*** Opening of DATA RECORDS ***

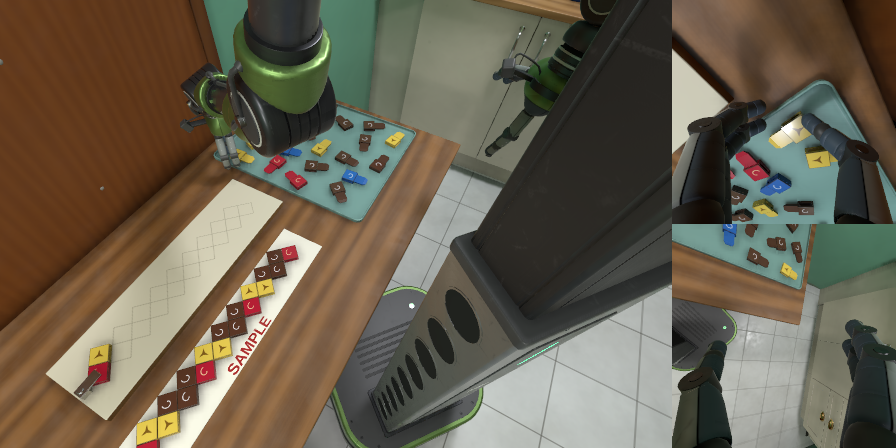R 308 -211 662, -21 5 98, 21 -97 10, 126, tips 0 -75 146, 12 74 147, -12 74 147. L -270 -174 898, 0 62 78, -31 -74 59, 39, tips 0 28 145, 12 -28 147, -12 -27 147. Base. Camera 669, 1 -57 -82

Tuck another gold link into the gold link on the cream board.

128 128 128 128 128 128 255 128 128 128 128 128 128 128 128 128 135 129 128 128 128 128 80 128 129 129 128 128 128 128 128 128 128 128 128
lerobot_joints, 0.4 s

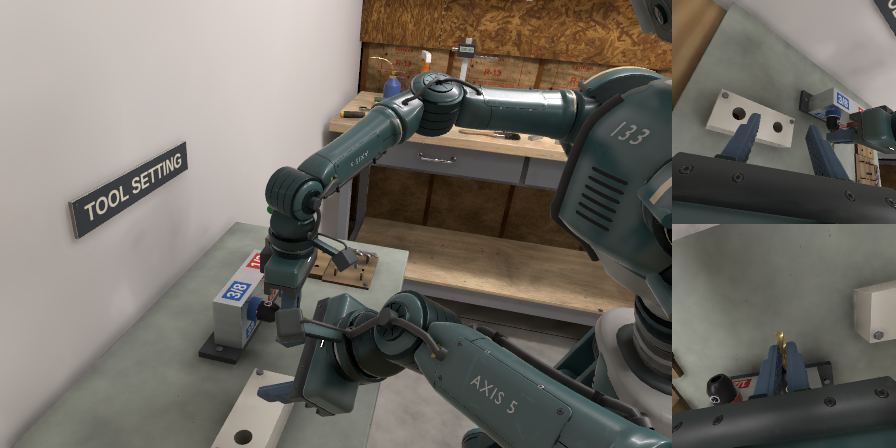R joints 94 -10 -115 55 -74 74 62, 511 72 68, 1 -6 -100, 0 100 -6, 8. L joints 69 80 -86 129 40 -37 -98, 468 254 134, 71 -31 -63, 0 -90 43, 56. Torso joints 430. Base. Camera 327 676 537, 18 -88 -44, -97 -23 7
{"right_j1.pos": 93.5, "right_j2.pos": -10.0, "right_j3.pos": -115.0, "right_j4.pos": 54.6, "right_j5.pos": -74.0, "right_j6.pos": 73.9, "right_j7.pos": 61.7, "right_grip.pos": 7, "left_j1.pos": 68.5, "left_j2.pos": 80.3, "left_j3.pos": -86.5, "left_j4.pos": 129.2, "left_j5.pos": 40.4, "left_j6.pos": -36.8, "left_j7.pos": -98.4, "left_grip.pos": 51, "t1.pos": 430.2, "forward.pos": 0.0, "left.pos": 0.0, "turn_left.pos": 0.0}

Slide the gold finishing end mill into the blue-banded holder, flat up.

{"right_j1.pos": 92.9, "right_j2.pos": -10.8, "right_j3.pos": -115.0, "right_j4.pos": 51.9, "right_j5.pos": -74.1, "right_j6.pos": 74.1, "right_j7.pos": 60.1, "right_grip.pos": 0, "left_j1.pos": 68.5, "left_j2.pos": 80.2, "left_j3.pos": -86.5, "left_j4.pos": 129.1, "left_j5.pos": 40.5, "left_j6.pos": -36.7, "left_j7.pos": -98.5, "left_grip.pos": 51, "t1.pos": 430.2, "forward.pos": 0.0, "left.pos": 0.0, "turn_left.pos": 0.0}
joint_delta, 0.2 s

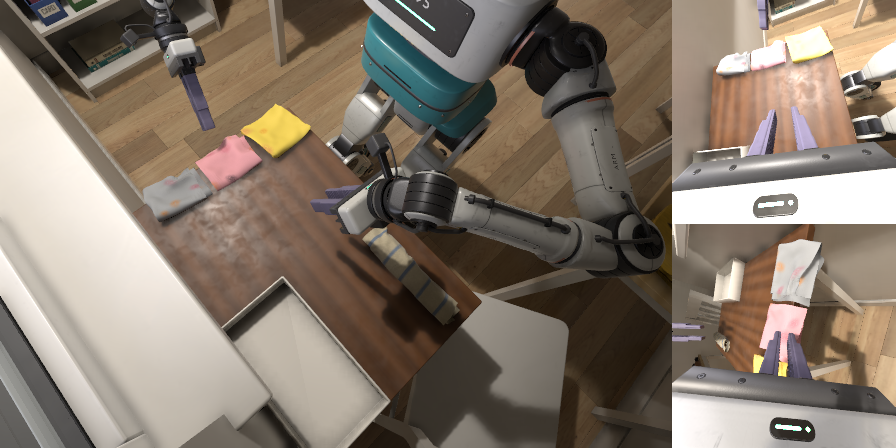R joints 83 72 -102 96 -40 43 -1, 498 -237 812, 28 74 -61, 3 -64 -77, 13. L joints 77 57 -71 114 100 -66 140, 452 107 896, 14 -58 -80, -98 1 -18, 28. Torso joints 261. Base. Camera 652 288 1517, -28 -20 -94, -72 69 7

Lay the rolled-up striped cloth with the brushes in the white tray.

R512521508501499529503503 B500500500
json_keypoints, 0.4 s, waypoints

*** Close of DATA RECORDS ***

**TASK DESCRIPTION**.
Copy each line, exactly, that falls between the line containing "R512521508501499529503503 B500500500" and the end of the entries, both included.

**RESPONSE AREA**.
R512521508501499529503503 B500500500
json_keypoints, 0.4 s, waypoints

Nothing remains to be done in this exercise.